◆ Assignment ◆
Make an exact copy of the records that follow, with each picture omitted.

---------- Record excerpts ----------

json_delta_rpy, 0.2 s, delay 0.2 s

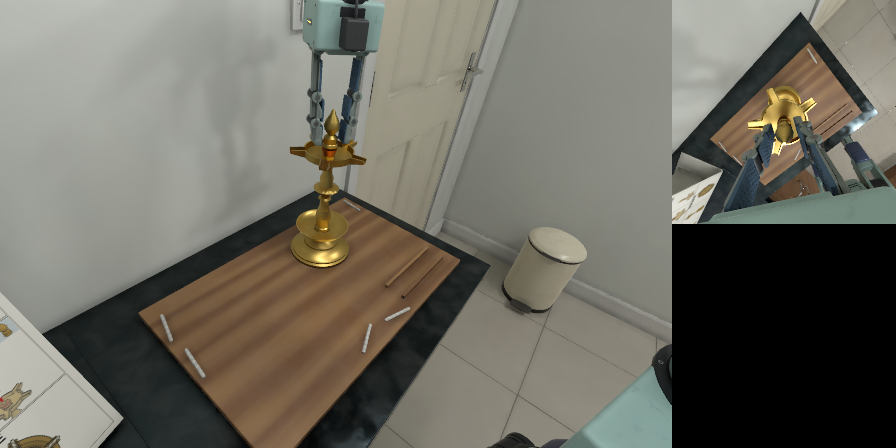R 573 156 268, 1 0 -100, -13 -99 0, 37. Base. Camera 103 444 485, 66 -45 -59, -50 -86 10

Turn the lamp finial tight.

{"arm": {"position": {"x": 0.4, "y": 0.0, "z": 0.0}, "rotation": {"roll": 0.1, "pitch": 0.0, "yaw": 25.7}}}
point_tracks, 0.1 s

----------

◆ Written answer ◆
json_delta_rpy, 0.2 s, delay 0.2 s

R 573 156 268, 1 0 -100, -13 -99 0, 37. Base. Camera 103 444 485, 66 -45 -59, -50 -86 10

Turn the lamp finial tight.

{"arm": {"position": {"x": 0.4, "y": 0.0, "z": 0.0}, "rotation": {"roll": 0.1, "pitch": 0.0, "yaw": 25.7}}}
point_tracks, 0.1 s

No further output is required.